Romney continues tough talk on China
It's election season. The various GOP candidates are laying out their positions, and contrasting themselves with President Obama...
Mitt Romney published an op-ed today in the Wall Street Journal that takes President Obama to task for being a "near supplicant to Beijing" and "almost begging it to continue buying American debt."
Romney says the president is "moving in precisely the wrong direction" and sees yesterday's White House meeting with China VP Xi Jinping as "empty pomp and ceremony."
What's commendable in Romney's op-ed is that, despite being published in the free-trade-at-all-costs (and China apologist) Wall Street Journal, it takes a hard line against Beijing, calling for action to "counter abusive Chinese practices in the areas of trade, intellectual property, and currency valuation":
While I am prepared to work with Chinese leaders to ensure that our countries both benefit from trade, I will not continue an economic relationship that rewards China's cheating and penalizes American companies and workers.
Unless China changes its ways, on day one of my presidency I will designate it a currency manipulator and take appropriate counteraction. A trade war with China is the last thing I want, but I cannot tolerate our current trade surrender.
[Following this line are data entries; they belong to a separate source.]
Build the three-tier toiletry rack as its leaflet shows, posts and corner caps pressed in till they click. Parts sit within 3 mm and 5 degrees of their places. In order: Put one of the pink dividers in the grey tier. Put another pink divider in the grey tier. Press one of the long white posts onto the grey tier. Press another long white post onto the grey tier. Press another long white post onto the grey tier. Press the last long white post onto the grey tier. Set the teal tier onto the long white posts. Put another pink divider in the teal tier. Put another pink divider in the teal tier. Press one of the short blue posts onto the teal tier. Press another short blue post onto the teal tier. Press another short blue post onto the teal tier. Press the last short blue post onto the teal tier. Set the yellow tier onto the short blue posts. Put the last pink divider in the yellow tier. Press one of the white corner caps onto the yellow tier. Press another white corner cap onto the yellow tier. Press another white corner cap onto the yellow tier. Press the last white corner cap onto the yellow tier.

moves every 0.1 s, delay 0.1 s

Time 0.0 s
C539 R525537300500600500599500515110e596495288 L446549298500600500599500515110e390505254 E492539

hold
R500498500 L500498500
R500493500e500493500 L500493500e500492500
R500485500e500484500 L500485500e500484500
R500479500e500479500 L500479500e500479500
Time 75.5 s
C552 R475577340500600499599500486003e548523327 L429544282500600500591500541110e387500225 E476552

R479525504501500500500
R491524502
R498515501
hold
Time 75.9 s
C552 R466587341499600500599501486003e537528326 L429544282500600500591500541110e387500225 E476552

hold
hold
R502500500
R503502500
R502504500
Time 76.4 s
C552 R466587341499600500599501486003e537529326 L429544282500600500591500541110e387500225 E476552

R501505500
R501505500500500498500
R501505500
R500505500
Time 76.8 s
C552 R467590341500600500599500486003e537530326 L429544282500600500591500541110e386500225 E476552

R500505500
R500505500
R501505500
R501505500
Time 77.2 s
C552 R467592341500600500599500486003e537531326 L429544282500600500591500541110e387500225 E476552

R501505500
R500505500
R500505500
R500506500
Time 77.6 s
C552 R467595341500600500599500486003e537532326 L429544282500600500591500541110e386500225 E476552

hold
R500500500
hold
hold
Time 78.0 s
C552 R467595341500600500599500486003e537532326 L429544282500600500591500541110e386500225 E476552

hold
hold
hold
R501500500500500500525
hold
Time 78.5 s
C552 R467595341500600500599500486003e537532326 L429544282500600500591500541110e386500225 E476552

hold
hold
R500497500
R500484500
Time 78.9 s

The strong rhetoric on China's illegal currency undervaluation is commendable. But Romney carries some hypocritical baggage. He did NOT support the section 421 safeguard tariffs imposed in 2009 on a surge of heavily subsidized tires from China. And his business record in private enterprise shows a history of jobs outsourced to China.
It's good, though, that Romney is standing firm on the currency issue.
The "China question" continues, and it will be interesting to see whether the other GOP candidates declare their stance on Beijing's predatory trade practices.